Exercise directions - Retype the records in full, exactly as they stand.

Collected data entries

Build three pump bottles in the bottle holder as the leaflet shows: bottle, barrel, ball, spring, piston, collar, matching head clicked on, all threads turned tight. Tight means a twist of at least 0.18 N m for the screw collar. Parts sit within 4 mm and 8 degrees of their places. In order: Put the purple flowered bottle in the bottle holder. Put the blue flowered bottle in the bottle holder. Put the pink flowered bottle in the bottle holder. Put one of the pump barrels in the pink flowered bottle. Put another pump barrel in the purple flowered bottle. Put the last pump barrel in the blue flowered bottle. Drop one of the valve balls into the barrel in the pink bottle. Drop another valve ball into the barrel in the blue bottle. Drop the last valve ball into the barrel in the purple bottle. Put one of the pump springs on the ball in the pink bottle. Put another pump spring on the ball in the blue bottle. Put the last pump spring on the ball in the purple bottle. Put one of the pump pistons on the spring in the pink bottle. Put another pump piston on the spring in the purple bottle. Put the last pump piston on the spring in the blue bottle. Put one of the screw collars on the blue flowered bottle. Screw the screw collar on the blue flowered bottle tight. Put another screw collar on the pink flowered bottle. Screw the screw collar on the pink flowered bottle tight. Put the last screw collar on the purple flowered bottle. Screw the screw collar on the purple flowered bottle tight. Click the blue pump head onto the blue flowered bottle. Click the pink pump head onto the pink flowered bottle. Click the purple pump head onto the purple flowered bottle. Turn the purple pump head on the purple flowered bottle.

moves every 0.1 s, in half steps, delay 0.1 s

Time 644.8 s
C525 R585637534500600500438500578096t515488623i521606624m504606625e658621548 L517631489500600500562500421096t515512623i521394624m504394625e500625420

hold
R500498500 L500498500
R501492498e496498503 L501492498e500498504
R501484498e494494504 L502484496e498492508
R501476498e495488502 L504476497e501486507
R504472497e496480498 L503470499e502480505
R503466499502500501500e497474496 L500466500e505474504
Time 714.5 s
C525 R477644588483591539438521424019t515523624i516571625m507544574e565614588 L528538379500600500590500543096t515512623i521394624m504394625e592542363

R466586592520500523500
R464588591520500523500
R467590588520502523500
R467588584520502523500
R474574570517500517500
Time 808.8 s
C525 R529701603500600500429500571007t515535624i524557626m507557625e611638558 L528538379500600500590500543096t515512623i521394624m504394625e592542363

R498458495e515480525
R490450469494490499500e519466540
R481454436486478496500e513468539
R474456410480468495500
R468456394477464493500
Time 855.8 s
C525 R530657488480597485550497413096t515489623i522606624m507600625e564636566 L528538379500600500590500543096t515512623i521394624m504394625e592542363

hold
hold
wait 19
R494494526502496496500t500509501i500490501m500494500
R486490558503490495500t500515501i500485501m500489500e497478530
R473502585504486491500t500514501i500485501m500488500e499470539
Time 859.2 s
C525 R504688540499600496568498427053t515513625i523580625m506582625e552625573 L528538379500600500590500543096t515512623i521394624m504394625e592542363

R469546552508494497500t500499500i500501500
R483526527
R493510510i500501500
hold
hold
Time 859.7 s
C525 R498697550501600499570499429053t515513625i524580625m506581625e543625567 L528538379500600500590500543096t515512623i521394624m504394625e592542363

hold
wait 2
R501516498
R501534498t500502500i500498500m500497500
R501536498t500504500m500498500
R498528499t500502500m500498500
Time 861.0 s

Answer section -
Build three pump bottles in the bottle holder as the leaflet shows: bottle, barrel, ball, spring, piston, collar, matching head clicked on, all threads turned tight. Tight means a twist of at least 0.18 N m for the screw collar. Parts sit within 4 mm and 8 degrees of their places. In order: Put the purple flowered bottle in the bottle holder. Put the blue flowered bottle in the bottle holder. Put the pink flowered bottle in the bottle holder. Put one of the pump barrels in the pink flowered bottle. Put another pump barrel in the purple flowered bottle. Put the last pump barrel in the blue flowered bottle. Drop one of the valve balls into the barrel in the pink bottle. Drop another valve ball into the barrel in the blue bottle. Drop the last valve ball into the barrel in the purple bottle. Put one of the pump springs on the ball in the pink bottle. Put another pump spring on the ball in the blue bottle. Put the last pump spring on the ball in the purple bottle. Put one of the pump pistons on the spring in the pink bottle. Put another pump piston on the spring in the purple bottle. Put the last pump piston on the spring in the blue bottle. Put one of the screw collars on the blue flowered bottle. Screw the screw collar on the blue flowered bottle tight. Put another screw collar on the pink flowered bottle. Screw the screw collar on the pink flowered bottle tight. Put the last screw collar on the purple flowered bottle. Screw the screw collar on the purple flowered bottle tight. Click the blue pump head onto the blue flowered bottle. Click the pink pump head onto the pink flowered bottle. Click the purple pump head onto the purple flowered bottle. Turn the purple pump head on the purple flowered bottle.

moves every 0.1 s, in half steps, delay 0.1 s

Time 644.8 s
C525 R585637534500600500438500578096t515488623i521606624m504606625e658621548 L517631489500600500562500421096t515512623i521394624m504394625e500625420

hold
R500498500 L500498500
R501492498e496498503 L501492498e500498504
R501484498e494494504 L502484496e498492508
R501476498e495488502 L504476497e501486507
R504472497e496480498 L503470499e502480505
R503466499502500501500e497474496 L500466500e505474504
Time 714.5 s
C525 R477644588483591539438521424019t515523624i516571625m507544574e565614588 L528538379500600500590500543096t515512623i521394624m504394625e592542363

R466586592520500523500
R464588591520500523500
R467590588520502523500
R467588584520502523500
R474574570517500517500
Time 808.8 s
C525 R529701603500600500429500571007t515535624i524557626m507557625e611638558 L528538379500600500590500543096t515512623i521394624m504394625e592542363

R498458495e515480525
R490450469494490499500e519466540
R481454436486478496500e513468539
R474456410480468495500
R468456394477464493500
Time 855.8 s
C525 R530657488480597485550497413096t515489623i522606624m507600625e564636566 L528538379500600500590500543096t515512623i521394624m504394625e592542363

hold
hold
wait 19
R494494526502496496500t500509501i500490501m500494500
R486490558503490495500t500515501i500485501m500489500e497478530
R473502585504486491500t500514501i500485501m500488500e499470539
Time 859.2 s
C525 R504688540499600496568498427053t515513625i523580625m506582625e552625573 L528538379500600500590500543096t515512623i521394624m504394625e592542363

R469546552508494497500t500499500i500501500
R483526527
R493510510i500501500
hold
hold
Time 859.7 s
C525 R498697550501600499570499429053t515513625i524580625m506581625e543625567 L528538379500600500590500543096t515512623i521394624m504394625e592542363

hold
wait 2
R501516498
R501534498t500502500i500498500m500497500
R501536498t500504500m500498500
R498528499t500502500m500498500
Time 861.0 s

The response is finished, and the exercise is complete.